Das ist ein wichtiger Punkt, denn für die Systeme, die auf Sonnenenergie angewiesen sind, müssen natürlich effiziente Speichermechanismen für die Energie mitgedacht werden. Die Speichermechanismen sind übrigens nicht nur für den Marswinter relevant, sondern spielen ganzjährig eine Rolle. Auf dem Mars müssen sie dabei vergleichsweise viel Energie speichern, da die Sonneneinstrahlung hier grundsätzlich deutlich geringer ist als auf dem Mond oder der Erde.

Inwiefern könnte die Technologie, die Sie für Raumfahrtmissionen entwickeln, nicht nur auf dem Mars, sondern auch hier auf der Erde dazu beitragen, Energie effizienter zu nutzen?

Unsere Forschung zur künstlichen Photosynthese und Photoelektrokatalyse hat das Potenzial, nicht nur die Raumfahrttechnologie Anwendung zu finden, sondern auch Fortschritte in Bezug auf Energieeffizienz und die grüne Energiewende hier auf der Erde zu bringen. Der Schlüssel liegt in der effizienten, direkten Nutzung von Sonnenenergie, insbesondere für die Produktion von Brennstoffen wie Wasserstoff. Dies ist vor dem Hintergrund des wachsenden Bedarfs an grünen Treibstoffen besonders wichtig. Da dieser wiederum auf erneuerbare Energiequellen angewiesen ist, könnten die Ergebnisse unserer Forschung dazu beitragen, die Effizienz von Sonnenergieumwandlung und -speicherung zu verbessern. Somit würden nicht nur Raumfahrtmissionen von dieser Technologie profitieren, sondern auch die Entwicklung umweltfreundlicher Energiesysteme und die Reduktion der CO2-Emissionen auf unserem Planeten.

Wenn wir in die Zukunft blicken, wie sehen Sie die Rolle der Photoelektrokatalyse in unserem täglichen Leben, sei es auf der Erde oder bei zukünftigen Raumfahrtmissionen?

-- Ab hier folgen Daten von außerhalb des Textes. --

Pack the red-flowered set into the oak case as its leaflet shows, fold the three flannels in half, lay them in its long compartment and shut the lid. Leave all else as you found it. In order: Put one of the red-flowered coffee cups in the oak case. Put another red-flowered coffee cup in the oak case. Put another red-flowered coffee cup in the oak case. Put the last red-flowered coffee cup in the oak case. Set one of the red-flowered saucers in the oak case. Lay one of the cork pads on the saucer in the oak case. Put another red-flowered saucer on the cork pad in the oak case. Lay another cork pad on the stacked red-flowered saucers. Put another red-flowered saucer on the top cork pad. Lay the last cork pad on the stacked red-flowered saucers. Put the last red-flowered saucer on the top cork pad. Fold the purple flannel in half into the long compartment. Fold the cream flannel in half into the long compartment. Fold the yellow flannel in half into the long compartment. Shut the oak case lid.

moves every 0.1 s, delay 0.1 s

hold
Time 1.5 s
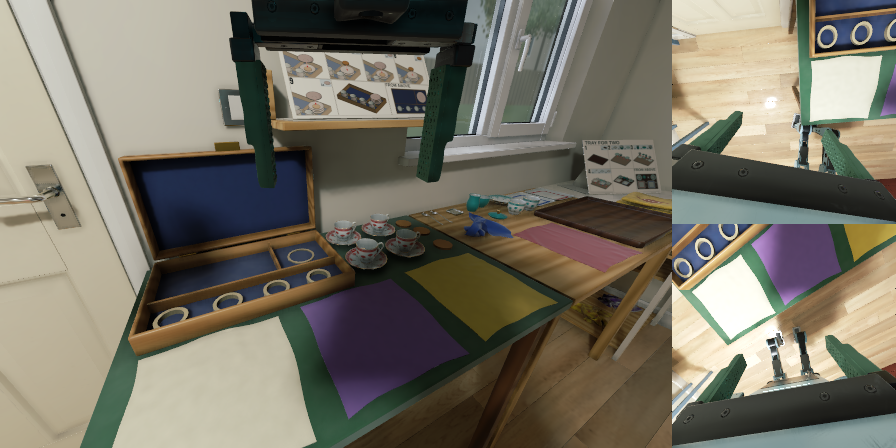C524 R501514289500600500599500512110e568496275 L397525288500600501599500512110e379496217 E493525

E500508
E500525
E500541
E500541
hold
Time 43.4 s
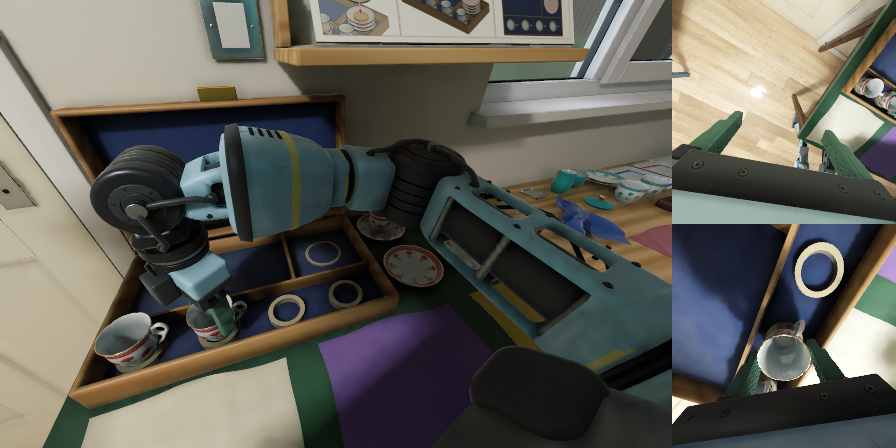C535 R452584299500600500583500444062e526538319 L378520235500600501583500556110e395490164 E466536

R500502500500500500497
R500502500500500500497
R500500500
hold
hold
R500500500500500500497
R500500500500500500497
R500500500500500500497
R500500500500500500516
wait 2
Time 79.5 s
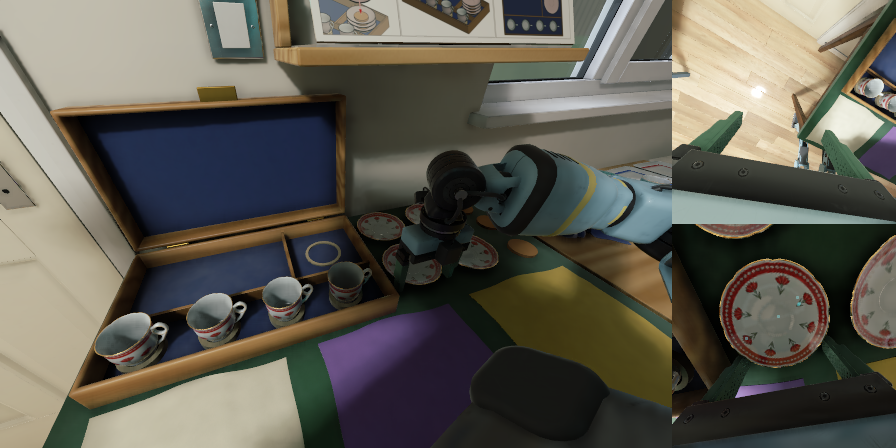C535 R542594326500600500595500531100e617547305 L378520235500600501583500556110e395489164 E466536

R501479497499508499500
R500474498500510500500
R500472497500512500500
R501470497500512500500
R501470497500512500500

Ein Blick in die Zukunft bleibt natürlich spekulativ, da wir noch daran arbeiten, die Stabilität unseres Systems so zu erhöhen, dass es bessere Effizienzleistungen gibt. Wir arbeiten außerdem mit Modellen, die beispielsweise die Effizienzen auf dem Mond und Mars voraussagen, was uns bei der Optimierung hilft. Ein weiterer Aspekt, den wir bei diesem Ausblick berücksichtigen müssen, ist die Frage der Finanzierung für die direkt mit Sonnenlicht betriebenen Systeme. Hier können bessere technologische und ökonomische Modellierungen helfen, zum Beispiel günstigere und nachhaltigere Materialien zu finden. Grundsätzlich bieten sich jedoch vielfältige Möglichkeiten für interessante Fragestellungen in der katalytischen Grundlagenforschung, da wir unter anderem auch untersuchen, wie sich Gravitation und niedrige Temperaturen auf die elektrochemische Produktion von chemischen Verbindungen auswirkt.

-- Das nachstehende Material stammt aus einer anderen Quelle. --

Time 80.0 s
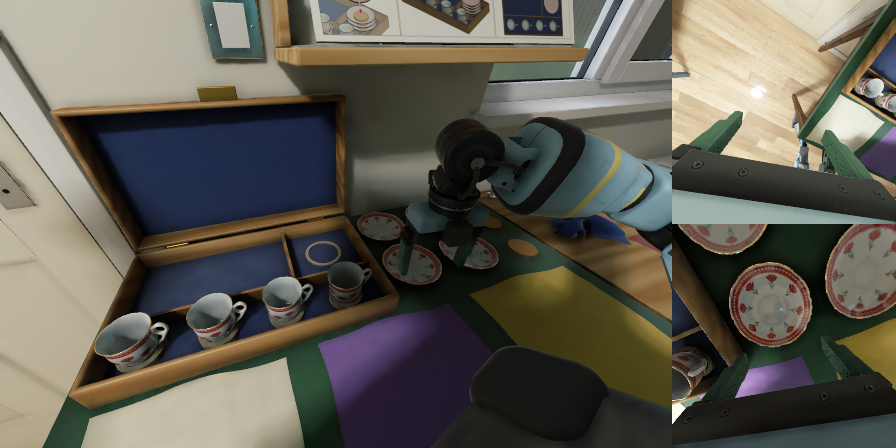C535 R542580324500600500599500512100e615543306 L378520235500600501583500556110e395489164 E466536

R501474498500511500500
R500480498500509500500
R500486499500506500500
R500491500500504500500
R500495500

Auf der anderen Seite könnten auch konkrete Anwendungen gefunden werden. Beispielsweise wäre der Einsatz in Wüsten- und/oder Polarregionen denkbar, wo wir ohne vorhandene Infrastruktur lokal mit Hilfe von Sonnenlicht etwa Düngemittel durch in der Luft vorhandenen Stickstoff produzieren können. In Polarregionen könnte aufgrund der klimatischen Bedingungen effizient CO2 aus der Atmosphäre gewonnen werden, um vor Ort Brennstoffe zu generieren.

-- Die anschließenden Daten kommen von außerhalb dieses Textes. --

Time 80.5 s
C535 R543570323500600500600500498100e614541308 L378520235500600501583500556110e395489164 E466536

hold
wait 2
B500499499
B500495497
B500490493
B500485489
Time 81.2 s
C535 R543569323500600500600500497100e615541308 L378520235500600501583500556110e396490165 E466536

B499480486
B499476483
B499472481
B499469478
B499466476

Über Katharina Brinkert und die „Humans on Mars“ Initiative:

Die Initiative Humans on Mars erforscht innovative Lösungen für die nachhaltige Erkundung des Mars durch den Menschen. Dass diese auch auf der Erde von enormem Nutzen sein könnten, zeigt die Forschung der Arbeitsgruppe „Photoelektrokatalyse” unter der Leitung von Katharina Brinkert, die sich mit der Herstellung von Sauerstoff und anderen Chemikalien durch künstliche Photosynthese beschäftigt. Dazu finden Experimente in Mikrogravitation im Fallturm des Zentrums für angewandte Raumfahrttechnologie und Mikrogravitation (ZARM) an der Universität Bremen statt.